To further explore the underlying correlation between these groups, the heat map was applied to visualize the Pearson correlation coefficient between each clinical feature or laboratory indices (Figure 4). “Severity” in the heatmap indicated the severities of COVID-19, i.e. mild, severe, and critical classifications. As indicated by the heat map, the features that positively correlated with patient classifications included coagulation indices e.g. PT (Pearson correlation 0.46), APTT (Pearson correlation 0.31), and D-dimer (Pearson correlation 0.46) and others e.g. GLU (Pearson correlation 0.42) whereas indices including TC (Pearson correlation -0.42), HDL (Pearson correlation -0.54), and LDL (Pearson correlation -0.54) showed a significantly negative correlation with patient classifications. We further applied those data to the normal distribution curve to estimate those features’ relationship with the severity (Figure 4).
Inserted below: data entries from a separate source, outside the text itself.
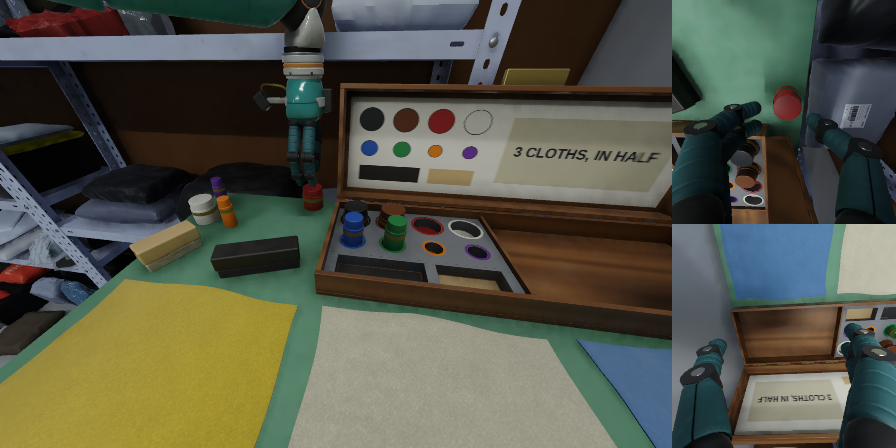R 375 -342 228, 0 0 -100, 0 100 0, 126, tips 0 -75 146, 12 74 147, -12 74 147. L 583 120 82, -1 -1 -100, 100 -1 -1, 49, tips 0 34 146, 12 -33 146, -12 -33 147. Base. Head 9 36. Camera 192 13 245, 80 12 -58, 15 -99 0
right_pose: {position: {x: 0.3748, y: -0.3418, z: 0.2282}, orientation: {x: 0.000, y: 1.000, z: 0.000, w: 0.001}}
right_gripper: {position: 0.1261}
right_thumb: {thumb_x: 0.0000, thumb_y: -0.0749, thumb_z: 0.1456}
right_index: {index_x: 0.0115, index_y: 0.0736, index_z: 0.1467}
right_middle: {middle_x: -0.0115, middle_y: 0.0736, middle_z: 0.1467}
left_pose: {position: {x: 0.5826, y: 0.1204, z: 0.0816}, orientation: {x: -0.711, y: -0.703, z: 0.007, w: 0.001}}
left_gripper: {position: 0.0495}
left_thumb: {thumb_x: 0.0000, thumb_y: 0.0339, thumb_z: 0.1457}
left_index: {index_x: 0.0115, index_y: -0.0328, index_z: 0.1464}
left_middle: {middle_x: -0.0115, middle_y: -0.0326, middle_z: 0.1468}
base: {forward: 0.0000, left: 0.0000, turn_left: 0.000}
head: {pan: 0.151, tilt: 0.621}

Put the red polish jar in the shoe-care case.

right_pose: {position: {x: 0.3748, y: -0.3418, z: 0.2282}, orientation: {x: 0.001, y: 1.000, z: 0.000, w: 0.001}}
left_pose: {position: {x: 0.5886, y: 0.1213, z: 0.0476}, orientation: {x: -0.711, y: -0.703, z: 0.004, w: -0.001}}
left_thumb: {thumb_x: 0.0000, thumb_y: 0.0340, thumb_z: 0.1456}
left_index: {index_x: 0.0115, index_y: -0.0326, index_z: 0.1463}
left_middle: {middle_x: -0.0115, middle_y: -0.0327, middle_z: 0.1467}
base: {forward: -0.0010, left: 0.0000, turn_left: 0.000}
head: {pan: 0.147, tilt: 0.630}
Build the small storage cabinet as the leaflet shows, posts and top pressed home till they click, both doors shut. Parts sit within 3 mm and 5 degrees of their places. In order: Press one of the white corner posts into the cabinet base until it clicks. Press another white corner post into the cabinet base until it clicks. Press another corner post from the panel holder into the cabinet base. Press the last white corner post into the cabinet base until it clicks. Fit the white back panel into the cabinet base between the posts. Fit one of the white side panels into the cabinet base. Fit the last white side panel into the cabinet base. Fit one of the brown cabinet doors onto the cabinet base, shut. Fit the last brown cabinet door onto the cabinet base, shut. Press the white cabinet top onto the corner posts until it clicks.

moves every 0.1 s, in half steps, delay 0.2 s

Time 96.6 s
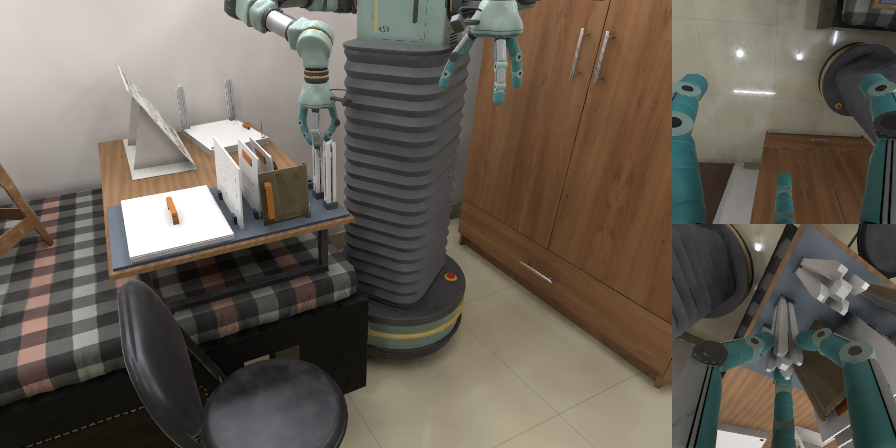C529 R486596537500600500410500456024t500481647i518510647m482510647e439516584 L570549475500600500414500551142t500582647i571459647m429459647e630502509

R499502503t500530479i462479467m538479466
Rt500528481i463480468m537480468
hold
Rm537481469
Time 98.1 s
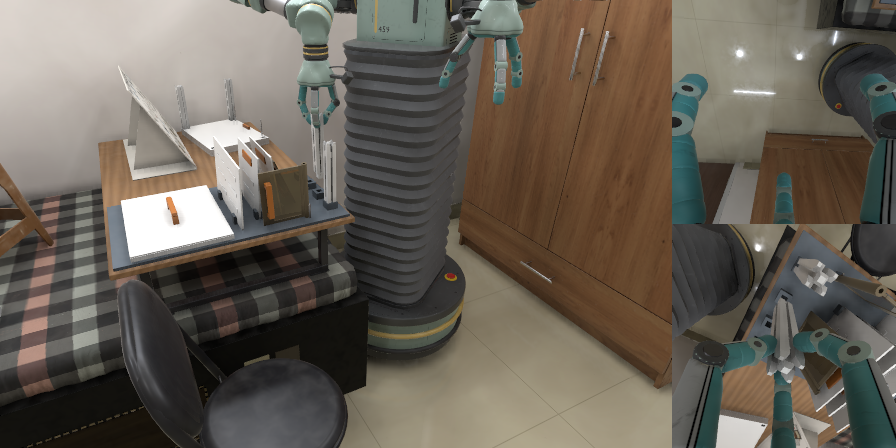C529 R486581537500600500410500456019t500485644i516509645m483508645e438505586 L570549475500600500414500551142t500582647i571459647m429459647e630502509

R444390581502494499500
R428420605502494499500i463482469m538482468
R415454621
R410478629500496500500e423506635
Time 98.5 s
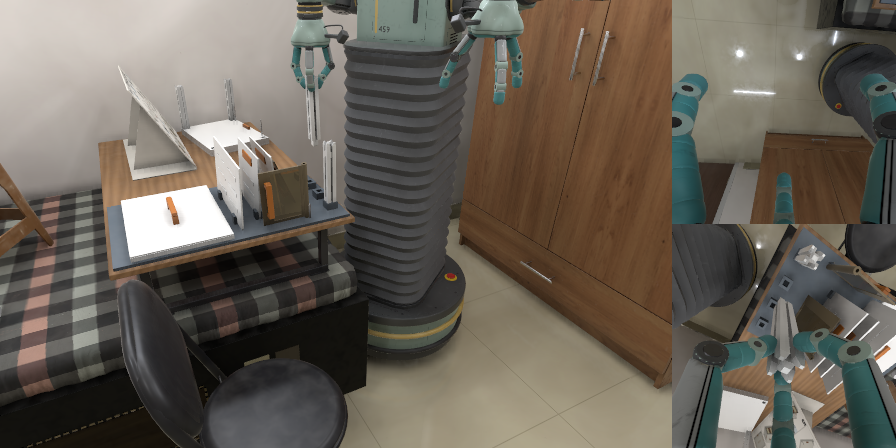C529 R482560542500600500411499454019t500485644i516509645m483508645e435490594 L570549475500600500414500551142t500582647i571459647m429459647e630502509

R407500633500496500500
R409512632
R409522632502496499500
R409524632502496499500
Unlike age-severity distribution with the critical group’s mean between severe group and mild group (Figure 4), coagulation indices-severity distributions including PT, APTT, and D-dimer all complied with the mild-severe-critical distribution positively and other indices such as TC, HDL, and LDL negatively (Figure S1). To explore which indices played an indispensable role, a random forest model was constructed according to patient classifications. The best accuracy of the model is 83.8%, the maximum depth of the tree is 9, and the number of classifiers is 50 (Figure S1). Then the model showed us the importance of each feature (Figure 4, Figure S1). The most important feature was PT, followed by D-dimer. These two features contributed to the 40% importance of total. The red dotted line together with the black one separated the features that totaled 90% importance. Taken together, those data suggested the important role of coagulation and hematological indices during the deterioration of COVID-19 progress.